The Department of is inviting the public to submit comments and information about DOE regulations that might be modified, streamlined, expanded, or repealed. Specific suggestions on how DOE can better achieve its regulatory objectives are also invited.
The request for information is part of DOE’s response to President Obama’s January 2011 executive order, Improving Regulation and Review, which directed federal agencies to consider how best to promote retrospective analyses of their existing rules. DOE asserts that it is “committed to maintaining a consistent culture of retrospective review and analysis” and also that it will “continually engage in review of its rules to determine whether there are burdens on the public that can be avoided by amending or rescinding existing requirements.”
Last April, in its initial response to the EO, DOE listed 10 accomplished or proposed significant changes resulting from retrospective reviews of specific regulations. These included an 18-month extension of a new energy-efficiency rule that would cost as much as $500 million to implement and would significantly interrupt industry research and development efforts; a notice of proposed rulemaking considering the use alternative efficiency determination methods such as computer modeling to reduce testing burden and eliminate many millions of dollars of testing costs; a proposed rule to amend existing National Environmental Policy Act regulations affecting categorical exclusions, which could save taxpayers as much as $100 million over 10 years; issuance of guidance on a “change in course” in how DOE intends to enforce existing water conservation standards for showerheads to avoid needless “economic dislocation” carrying a cost that some industry representatives estimated at $400 million; and a test procedure for fluorescent lamp ballasts that reduces testing burdens and is expected to reduce laboratory costs by 50 percent.
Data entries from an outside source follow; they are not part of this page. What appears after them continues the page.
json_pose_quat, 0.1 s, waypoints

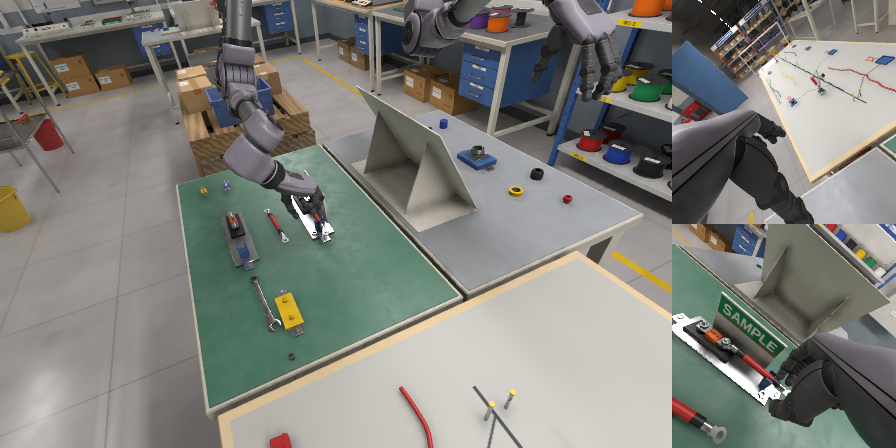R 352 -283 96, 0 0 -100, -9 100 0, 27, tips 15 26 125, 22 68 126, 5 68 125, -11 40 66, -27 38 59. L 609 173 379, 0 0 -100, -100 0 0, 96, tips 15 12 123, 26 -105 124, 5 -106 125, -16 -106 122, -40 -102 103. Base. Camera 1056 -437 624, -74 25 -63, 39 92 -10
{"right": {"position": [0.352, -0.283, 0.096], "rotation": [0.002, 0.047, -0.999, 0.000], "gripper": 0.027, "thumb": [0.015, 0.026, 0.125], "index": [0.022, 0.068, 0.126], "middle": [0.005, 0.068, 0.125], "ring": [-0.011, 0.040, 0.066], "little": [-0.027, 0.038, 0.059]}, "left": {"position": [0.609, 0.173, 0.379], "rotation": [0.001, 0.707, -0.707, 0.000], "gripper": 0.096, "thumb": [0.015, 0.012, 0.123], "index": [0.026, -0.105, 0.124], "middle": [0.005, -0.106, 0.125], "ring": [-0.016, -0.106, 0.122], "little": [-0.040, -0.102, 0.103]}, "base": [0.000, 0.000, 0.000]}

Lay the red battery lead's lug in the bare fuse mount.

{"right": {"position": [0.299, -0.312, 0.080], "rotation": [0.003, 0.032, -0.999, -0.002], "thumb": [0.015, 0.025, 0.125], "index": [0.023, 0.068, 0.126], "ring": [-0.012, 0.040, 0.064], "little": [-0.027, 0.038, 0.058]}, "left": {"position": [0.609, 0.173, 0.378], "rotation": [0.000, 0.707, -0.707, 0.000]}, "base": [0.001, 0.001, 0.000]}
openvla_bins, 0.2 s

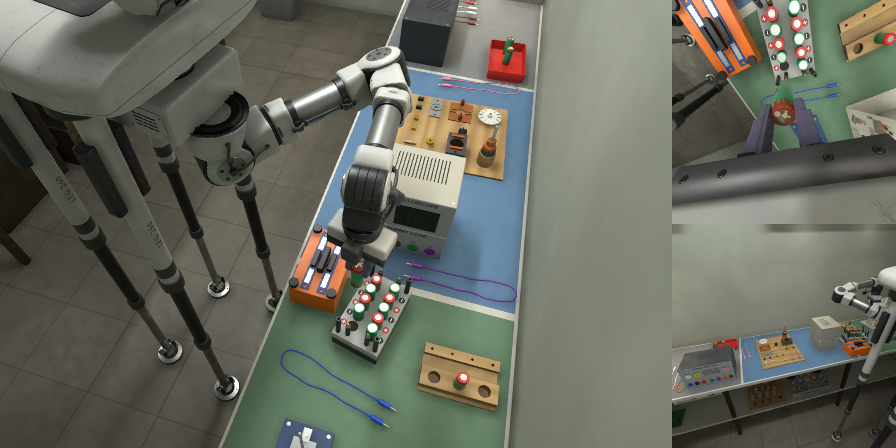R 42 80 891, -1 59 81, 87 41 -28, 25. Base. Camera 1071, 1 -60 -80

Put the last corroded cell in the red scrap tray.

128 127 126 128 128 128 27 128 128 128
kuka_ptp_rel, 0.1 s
DOE concedes that it is difficult to be certain of the consequences of a rule, including its costs and benefits, unit it has been tested. Because knowledge about the full effects of a rule is widely dispersed in society, DOE continues, members of the public are likely to have useful information and perspectives on the benefits and burdens of existing requirements and what kinds of changes would be most effective. “In short, engaging the public in an open transparent process is a crucial step in DOE’s review of its existing regulations,” says DOE.
The RFI includes 10 questions intended to assist the public in providing feedback on regulations. Among the questions: How can DOE identify rules that are most in need of change? Are there outdated reporting requirements that should be modernized? Does DOE currently collect information it does not need? Are there regulations, reporting requirements, or regulatory processes that are unnecessarily complicated and warrant streamlining? Are there regulations that are working well and that can be expanded or used as a model to fill gaps in other DOE regulatory programs?
DOE is requesting comments and information by May 29, 2012; however, DOE indicates that it “is always open to receiving information about the impact of its regulations.”
DOE’s RFI was published in the May 15, 2012, FR. DOE’s Preliminary Plan for Retrospective Analysis of Existing Rules is at http://www.whitehouse.gov/files/documents/2011-regulatory-action-plans/DepartmentofEnergyPreliminaryRegulatoryReformPlan.pdf.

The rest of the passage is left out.